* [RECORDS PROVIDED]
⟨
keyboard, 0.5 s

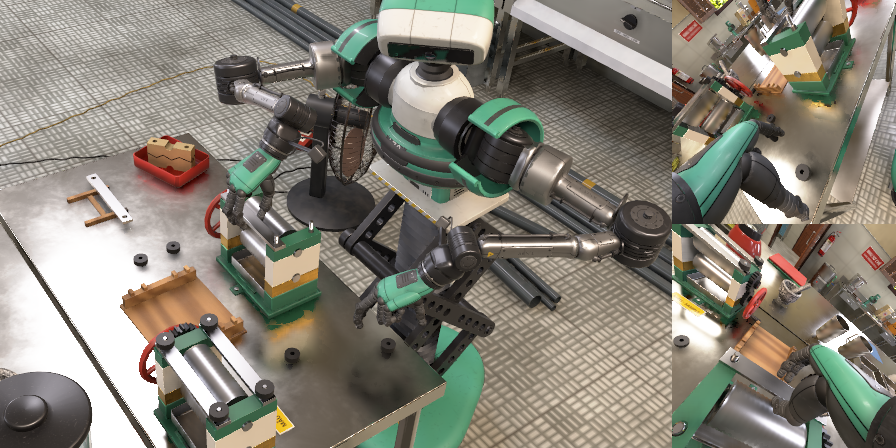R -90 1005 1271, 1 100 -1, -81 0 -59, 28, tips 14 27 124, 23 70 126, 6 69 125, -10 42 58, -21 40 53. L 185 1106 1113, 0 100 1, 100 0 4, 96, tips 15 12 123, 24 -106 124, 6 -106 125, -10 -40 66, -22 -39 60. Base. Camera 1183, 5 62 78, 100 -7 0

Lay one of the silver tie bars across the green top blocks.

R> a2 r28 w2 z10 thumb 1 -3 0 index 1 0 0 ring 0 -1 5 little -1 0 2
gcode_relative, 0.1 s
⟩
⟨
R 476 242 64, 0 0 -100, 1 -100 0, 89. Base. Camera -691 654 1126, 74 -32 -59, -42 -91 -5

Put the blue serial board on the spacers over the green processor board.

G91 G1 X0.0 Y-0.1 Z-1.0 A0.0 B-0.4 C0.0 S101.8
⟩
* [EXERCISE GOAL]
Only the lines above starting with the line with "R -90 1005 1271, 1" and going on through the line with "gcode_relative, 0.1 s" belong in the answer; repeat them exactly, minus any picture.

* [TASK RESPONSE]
R -90 1005 1271, 1 100 -1, -81 0 -59, 28, tips 14 27 124, 23 70 126, 6 69 125, -10 42 58, -21 40 53. L 185 1106 1113, 0 100 1, 100 0 4, 96, tips 15 12 123, 24 -106 124, 6 -106 125, -10 -40 66, -22 -39 60. Base. Camera 1183, 5 62 78, 100 -7 0

Lay one of the silver tie bars across the green top blocks.

R> a2 r28 w2 z10 thumb 1 -3 0 index 1 0 0 ring 0 -1 5 little -1 0 2
gcode_relative, 0.1 s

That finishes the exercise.